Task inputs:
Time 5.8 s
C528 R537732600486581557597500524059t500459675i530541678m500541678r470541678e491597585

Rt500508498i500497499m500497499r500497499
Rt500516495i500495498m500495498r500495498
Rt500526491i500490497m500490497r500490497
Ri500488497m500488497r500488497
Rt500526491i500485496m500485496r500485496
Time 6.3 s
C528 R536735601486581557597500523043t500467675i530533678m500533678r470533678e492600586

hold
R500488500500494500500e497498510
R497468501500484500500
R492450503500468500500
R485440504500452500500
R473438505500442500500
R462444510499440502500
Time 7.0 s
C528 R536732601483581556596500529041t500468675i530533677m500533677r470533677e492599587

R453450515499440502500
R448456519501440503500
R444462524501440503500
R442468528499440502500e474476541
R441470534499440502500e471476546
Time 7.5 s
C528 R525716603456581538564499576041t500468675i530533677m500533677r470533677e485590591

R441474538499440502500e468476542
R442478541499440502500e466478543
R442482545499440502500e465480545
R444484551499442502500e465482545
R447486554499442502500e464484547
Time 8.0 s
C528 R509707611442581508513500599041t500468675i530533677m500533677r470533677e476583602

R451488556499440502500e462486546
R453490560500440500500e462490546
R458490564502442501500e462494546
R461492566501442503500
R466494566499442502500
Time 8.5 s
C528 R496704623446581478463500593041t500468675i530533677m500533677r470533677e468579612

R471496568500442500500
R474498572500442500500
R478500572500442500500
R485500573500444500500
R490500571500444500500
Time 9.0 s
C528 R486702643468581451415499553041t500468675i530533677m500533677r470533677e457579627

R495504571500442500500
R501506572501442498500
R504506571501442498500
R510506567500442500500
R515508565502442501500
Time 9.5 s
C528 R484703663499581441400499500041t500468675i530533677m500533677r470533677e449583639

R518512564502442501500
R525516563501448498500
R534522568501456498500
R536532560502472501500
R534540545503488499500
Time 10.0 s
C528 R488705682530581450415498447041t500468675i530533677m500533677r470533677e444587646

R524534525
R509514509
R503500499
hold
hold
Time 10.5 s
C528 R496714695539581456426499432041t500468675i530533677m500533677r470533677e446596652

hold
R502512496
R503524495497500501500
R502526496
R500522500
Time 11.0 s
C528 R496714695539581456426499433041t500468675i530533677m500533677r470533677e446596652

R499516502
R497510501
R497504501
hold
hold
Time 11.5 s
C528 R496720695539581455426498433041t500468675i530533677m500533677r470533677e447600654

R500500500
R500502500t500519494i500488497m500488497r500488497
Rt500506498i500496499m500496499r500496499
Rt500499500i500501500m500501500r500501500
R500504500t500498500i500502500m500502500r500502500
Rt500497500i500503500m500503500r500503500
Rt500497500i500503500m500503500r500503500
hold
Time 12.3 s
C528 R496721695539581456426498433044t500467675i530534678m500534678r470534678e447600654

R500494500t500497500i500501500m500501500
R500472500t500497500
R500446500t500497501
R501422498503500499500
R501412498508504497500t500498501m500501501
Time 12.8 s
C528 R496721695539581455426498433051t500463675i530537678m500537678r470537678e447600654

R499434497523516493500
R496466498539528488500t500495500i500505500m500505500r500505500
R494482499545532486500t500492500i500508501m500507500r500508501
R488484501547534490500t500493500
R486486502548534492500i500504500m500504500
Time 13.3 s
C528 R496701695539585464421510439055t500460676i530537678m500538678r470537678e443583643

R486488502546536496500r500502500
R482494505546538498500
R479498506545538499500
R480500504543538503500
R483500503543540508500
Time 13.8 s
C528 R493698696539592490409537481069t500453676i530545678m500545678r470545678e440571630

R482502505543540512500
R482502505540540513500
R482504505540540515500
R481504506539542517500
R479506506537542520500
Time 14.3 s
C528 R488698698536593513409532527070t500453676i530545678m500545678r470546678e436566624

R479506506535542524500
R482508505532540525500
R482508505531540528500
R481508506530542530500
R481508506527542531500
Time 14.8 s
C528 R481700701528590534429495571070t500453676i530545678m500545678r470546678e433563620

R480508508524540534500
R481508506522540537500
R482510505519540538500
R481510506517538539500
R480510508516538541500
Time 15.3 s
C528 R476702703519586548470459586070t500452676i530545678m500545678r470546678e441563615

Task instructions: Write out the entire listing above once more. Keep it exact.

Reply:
Time 5.8 s
C528 R537732600486581557597500524059t500459675i530541678m500541678r470541678e491597585

Rt500508498i500497499m500497499r500497499
Rt500516495i500495498m500495498r500495498
Rt500526491i500490497m500490497r500490497
Ri500488497m500488497r500488497
Rt500526491i500485496m500485496r500485496
Time 6.3 s
C528 R536735601486581557597500523043t500467675i530533678m500533678r470533678e492600586

hold
R500488500500494500500e497498510
R497468501500484500500
R492450503500468500500
R485440504500452500500
R473438505500442500500
R462444510499440502500
Time 7.0 s
C528 R536732601483581556596500529041t500468675i530533677m500533677r470533677e492599587

R453450515499440502500
R448456519501440503500
R444462524501440503500
R442468528499440502500e474476541
R441470534499440502500e471476546
Time 7.5 s
C528 R525716603456581538564499576041t500468675i530533677m500533677r470533677e485590591

R441474538499440502500e468476542
R442478541499440502500e466478543
R442482545499440502500e465480545
R444484551499442502500e465482545
R447486554499442502500e464484547
Time 8.0 s
C528 R509707611442581508513500599041t500468675i530533677m500533677r470533677e476583602

R451488556499440502500e462486546
R453490560500440500500e462490546
R458490564502442501500e462494546
R461492566501442503500
R466494566499442502500
Time 8.5 s
C528 R496704623446581478463500593041t500468675i530533677m500533677r470533677e468579612

R471496568500442500500
R474498572500442500500
R478500572500442500500
R485500573500444500500
R490500571500444500500
Time 9.0 s
C528 R486702643468581451415499553041t500468675i530533677m500533677r470533677e457579627

R495504571500442500500
R501506572501442498500
R504506571501442498500
R510506567500442500500
R515508565502442501500
Time 9.5 s
C528 R484703663499581441400499500041t500468675i530533677m500533677r470533677e449583639

R518512564502442501500
R525516563501448498500
R534522568501456498500
R536532560502472501500
R534540545503488499500
Time 10.0 s
C528 R488705682530581450415498447041t500468675i530533677m500533677r470533677e444587646

R524534525
R509514509
R503500499
hold
hold
Time 10.5 s
C528 R496714695539581456426499432041t500468675i530533677m500533677r470533677e446596652

hold
R502512496
R503524495497500501500
R502526496
R500522500
Time 11.0 s
C528 R496714695539581456426499433041t500468675i530533677m500533677r470533677e446596652

R499516502
R497510501
R497504501
hold
hold
Time 11.5 s
C528 R496720695539581455426498433041t500468675i530533677m500533677r470533677e447600654

R500500500
R500502500t500519494i500488497m500488497r500488497
Rt500506498i500496499m500496499r500496499
Rt500499500i500501500m500501500r500501500
R500504500t500498500i500502500m500502500r500502500
Rt500497500i500503500m500503500r500503500
Rt500497500i500503500m500503500r500503500
hold
Time 12.3 s
C528 R496721695539581456426498433044t500467675i530534678m500534678r470534678e447600654

R500494500t500497500i500501500m500501500
R500472500t500497500
R500446500t500497501
R501422498503500499500
R501412498508504497500t500498501m500501501
Time 12.8 s
C528 R496721695539581455426498433051t500463675i530537678m500537678r470537678e447600654

R499434497523516493500
R496466498539528488500t500495500i500505500m500505500r500505500
R494482499545532486500t500492500i500508501m500507500r500508501
R488484501547534490500t500493500
R486486502548534492500i500504500m500504500
Time 13.3 s
C528 R496701695539585464421510439055t500460676i530537678m500538678r470537678e443583643

R486488502546536496500r500502500
R482494505546538498500
R479498506545538499500
R480500504543538503500
R483500503543540508500
Time 13.8 s
C528 R493698696539592490409537481069t500453676i530545678m500545678r470545678e440571630

R482502505543540512500
R482502505540540513500
R482504505540540515500
R481504506539542517500
R479506506537542520500
Time 14.3 s
C528 R488698698536593513409532527070t500453676i530545678m500545678r470546678e436566624

R479506506535542524500
R482508505532540525500
R482508505531540528500
R481508506530542530500
R481508506527542531500
Time 14.8 s
C528 R481700701528590534429495571070t500453676i530545678m500545678r470546678e433563620

R480508508524540534500
R481508506522540537500
R482510505519540538500
R481510506517538539500
R480510508516538541500
Time 15.3 s
C528 R476702703519586548470459586070t500452676i530545678m500545678r470546678e441563615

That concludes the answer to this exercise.